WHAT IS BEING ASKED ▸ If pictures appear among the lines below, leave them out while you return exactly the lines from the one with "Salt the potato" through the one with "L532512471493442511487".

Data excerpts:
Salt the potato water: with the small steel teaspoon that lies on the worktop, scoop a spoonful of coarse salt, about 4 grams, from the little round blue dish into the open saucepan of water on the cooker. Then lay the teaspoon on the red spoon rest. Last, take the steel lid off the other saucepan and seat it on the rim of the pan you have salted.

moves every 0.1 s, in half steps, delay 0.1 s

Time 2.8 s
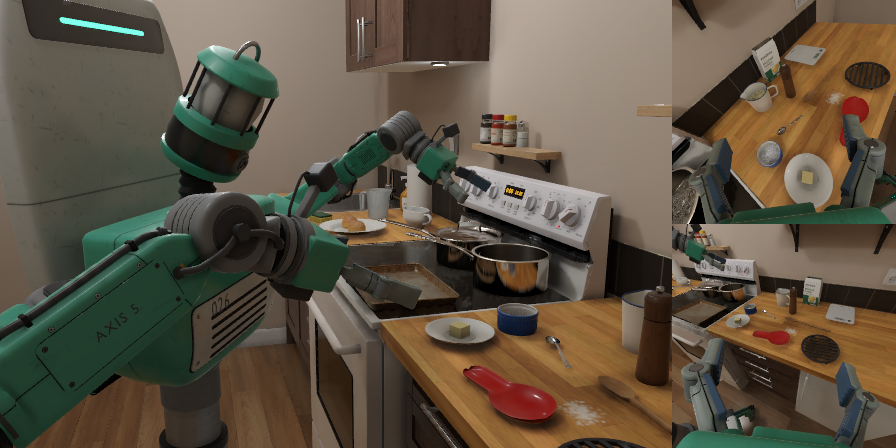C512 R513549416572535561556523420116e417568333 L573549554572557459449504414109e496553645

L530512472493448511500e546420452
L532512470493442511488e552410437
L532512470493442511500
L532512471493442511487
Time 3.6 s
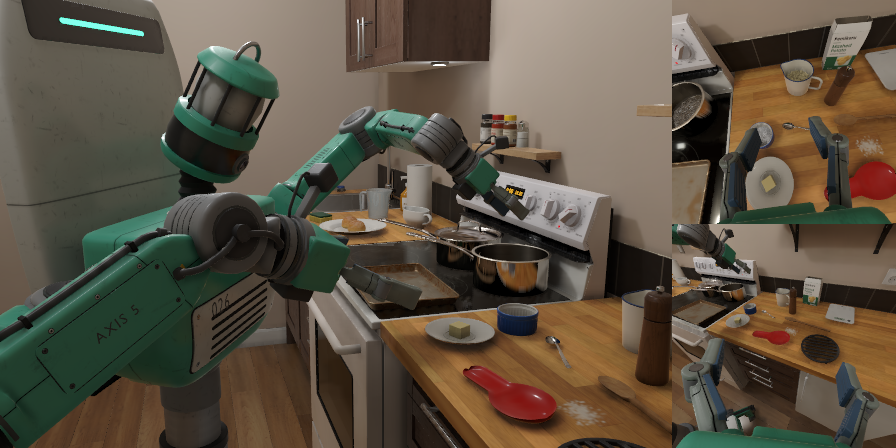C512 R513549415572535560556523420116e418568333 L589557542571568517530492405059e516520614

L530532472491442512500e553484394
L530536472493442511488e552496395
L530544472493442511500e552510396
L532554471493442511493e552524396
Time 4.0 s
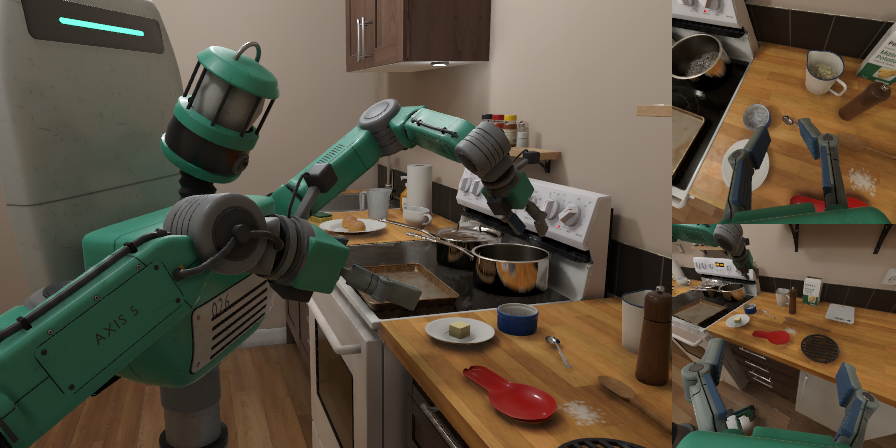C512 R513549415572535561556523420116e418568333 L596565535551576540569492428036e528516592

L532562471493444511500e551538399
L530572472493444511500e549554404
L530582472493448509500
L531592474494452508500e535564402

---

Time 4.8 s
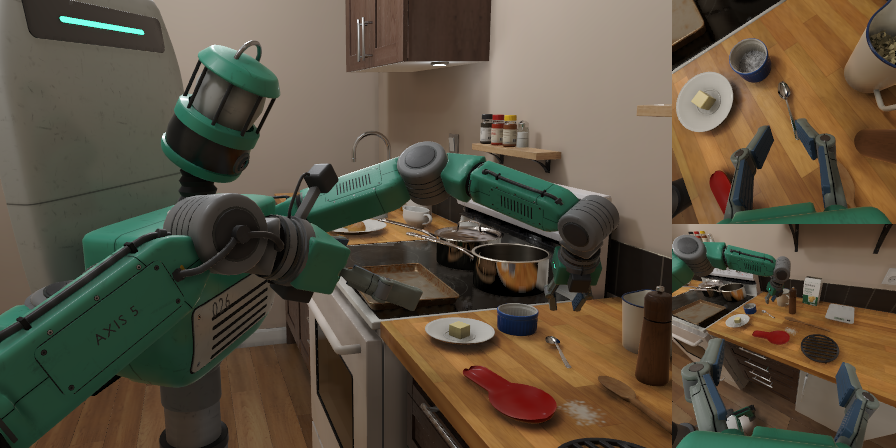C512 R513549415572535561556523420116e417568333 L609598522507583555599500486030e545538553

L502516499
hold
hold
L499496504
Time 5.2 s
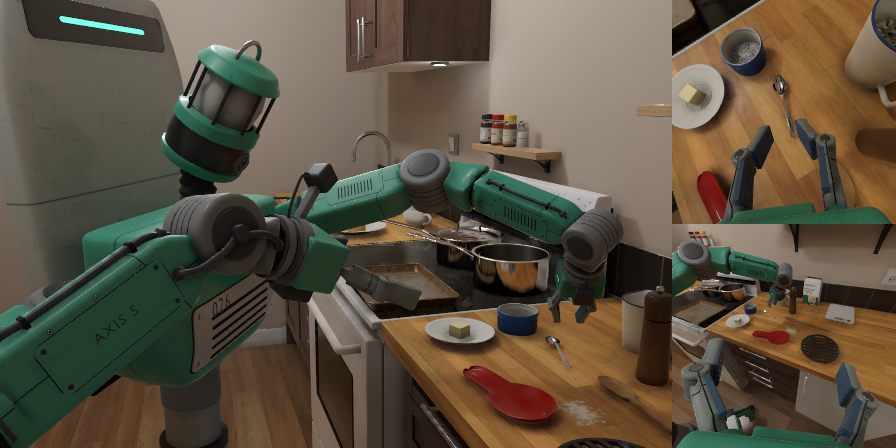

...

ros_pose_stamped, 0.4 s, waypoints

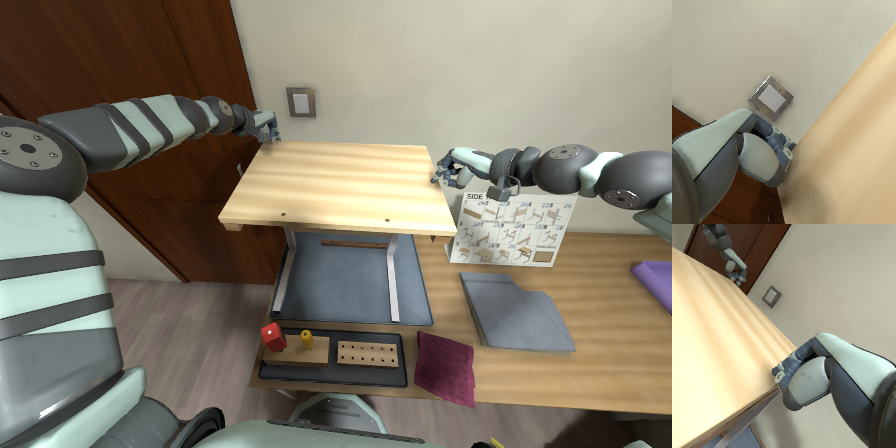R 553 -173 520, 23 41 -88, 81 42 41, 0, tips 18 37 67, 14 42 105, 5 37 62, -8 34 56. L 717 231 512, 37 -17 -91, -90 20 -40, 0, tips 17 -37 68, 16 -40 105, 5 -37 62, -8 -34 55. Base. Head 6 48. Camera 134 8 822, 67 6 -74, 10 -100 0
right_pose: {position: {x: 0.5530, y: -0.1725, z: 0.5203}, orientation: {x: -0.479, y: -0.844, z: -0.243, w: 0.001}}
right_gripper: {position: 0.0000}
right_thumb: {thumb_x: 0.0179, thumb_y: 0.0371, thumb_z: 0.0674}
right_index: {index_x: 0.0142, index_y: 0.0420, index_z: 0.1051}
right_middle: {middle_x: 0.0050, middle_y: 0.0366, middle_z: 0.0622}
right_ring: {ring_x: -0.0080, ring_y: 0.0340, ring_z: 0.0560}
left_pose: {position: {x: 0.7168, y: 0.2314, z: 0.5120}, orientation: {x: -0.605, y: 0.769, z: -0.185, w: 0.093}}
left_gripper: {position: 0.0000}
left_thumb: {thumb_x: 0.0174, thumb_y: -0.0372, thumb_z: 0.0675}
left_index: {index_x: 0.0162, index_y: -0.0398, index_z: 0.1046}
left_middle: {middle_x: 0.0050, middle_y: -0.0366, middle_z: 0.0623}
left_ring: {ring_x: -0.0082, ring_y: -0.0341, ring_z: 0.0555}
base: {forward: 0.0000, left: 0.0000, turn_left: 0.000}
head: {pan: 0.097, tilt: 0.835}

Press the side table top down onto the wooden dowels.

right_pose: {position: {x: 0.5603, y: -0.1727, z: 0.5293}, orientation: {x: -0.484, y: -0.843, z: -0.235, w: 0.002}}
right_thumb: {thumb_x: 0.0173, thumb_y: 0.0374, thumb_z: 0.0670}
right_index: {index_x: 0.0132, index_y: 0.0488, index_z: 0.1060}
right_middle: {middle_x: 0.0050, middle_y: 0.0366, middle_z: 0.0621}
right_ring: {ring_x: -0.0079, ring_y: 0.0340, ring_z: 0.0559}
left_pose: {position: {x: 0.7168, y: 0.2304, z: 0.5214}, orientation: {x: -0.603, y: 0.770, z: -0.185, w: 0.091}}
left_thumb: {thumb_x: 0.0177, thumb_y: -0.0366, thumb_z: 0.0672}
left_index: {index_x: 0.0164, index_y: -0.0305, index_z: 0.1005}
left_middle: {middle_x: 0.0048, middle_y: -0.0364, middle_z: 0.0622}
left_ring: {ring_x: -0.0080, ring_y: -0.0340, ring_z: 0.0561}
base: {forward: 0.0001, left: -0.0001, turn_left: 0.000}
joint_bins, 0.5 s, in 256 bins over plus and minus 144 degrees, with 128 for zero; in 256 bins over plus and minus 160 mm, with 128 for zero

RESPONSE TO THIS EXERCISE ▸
Salt the potato water: with the small steel teaspoon that lies on the worktop, scoop a spoonful of coarse salt, about 4 grams, from the little round blue dish into the open saucepan of water on the cooker. Then lay the teaspoon on the red spoon rest. Last, take the steel lid off the other saucepan and seat it on the rim of the pan you have salted.

moves every 0.1 s, in half steps, delay 0.1 s

Time 2.8 s
C512 R513549416572535561556523420116e417568333 L573549554572557459449504414109e496553645

L530512472493448511500e546420452
L532512470493442511488e552410437
L532512470493442511500
L532512471493442511487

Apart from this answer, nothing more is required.